A few hours later, we received notification that a key component of the computer system at Boston Center had inexplicably failed. Located in Nashua, NH, Boston Center is responsible for a large chunk of the air traffic in the busy and congested Northeastern United States. The air traffic controllers at Boston Center were in a crisis. Airplanes were put into holding patterns. Traffic that was not airborne was held. The men and women dedicated to keeping you safe snapped into action and worked as a team, as if everything was normal.

All flights at Albany were held on the ground as the problem was sorted out. Since we own airspace up to 10,000 feet (Boston Center owns above that), we were able to route some traffic below Boston’s airspace. A flight to Cleveland, for example, which would typically cruise at 36,000 feet, was held at 10,000 for about 100 miles. Again, whatever it takes.

I’m sure this morning was filled with TELCONs, head scratching and wonderment of what went wrong. I would not want to venture a guess, but I can tell you one thing: in the past year or so, the FAA stopped spending money and labor on routine maintenance and testing of equipment. They adopted a “wait until it breaks” policy with regard to the equipment that we use to keep you safe. It’s a reckless policy and if has anything to do with yesterday’s outage, heads should roll. Quite frankly, heads should roll even if it didn’t!
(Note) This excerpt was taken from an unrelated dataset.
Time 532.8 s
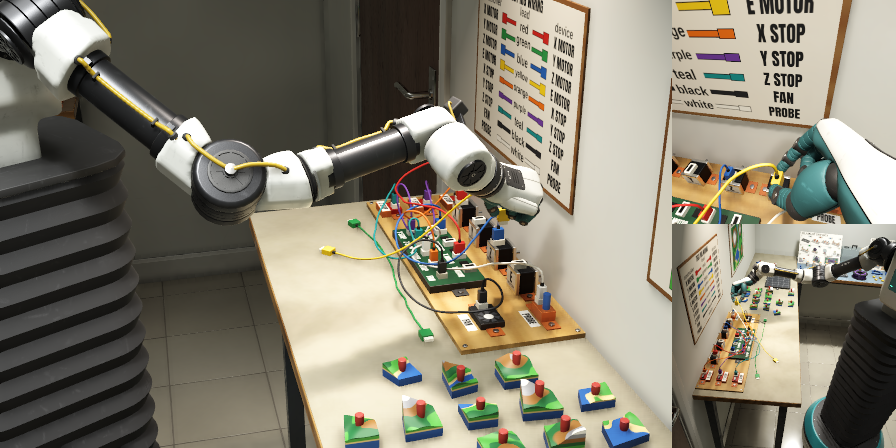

I’m sure today will start just like yesterday. Put the lunch bag away; exchange some friendly banter with my coworkers. They’ll say, “Man, if I had to be here until 10pm tonight, I’d probably jump off the tower” and I’ll reply, “Well, it’s certainly a good thing your shift is over and the “A” team is here!” All in good fun and all for a good cause. Man, do I love my job!

3 comments:

Don Brown said...

"I certainly cannot hold a candle to what my brothers and sisters are writing and will never try."

You lied, Brother.

Nice post.

And thanks for the plug.

Don Brown
http://gettheflick.blogspot.com/

abieber said...

Stunod,

Very well written brother me miss you here in AZ.

Angry Fokker

atcmp said...

Thanks Yaz we can always use another voice, since apparently the public isn't listening!

Hopefully this writers strike will end and we can go back to more "Yea Right" reality television.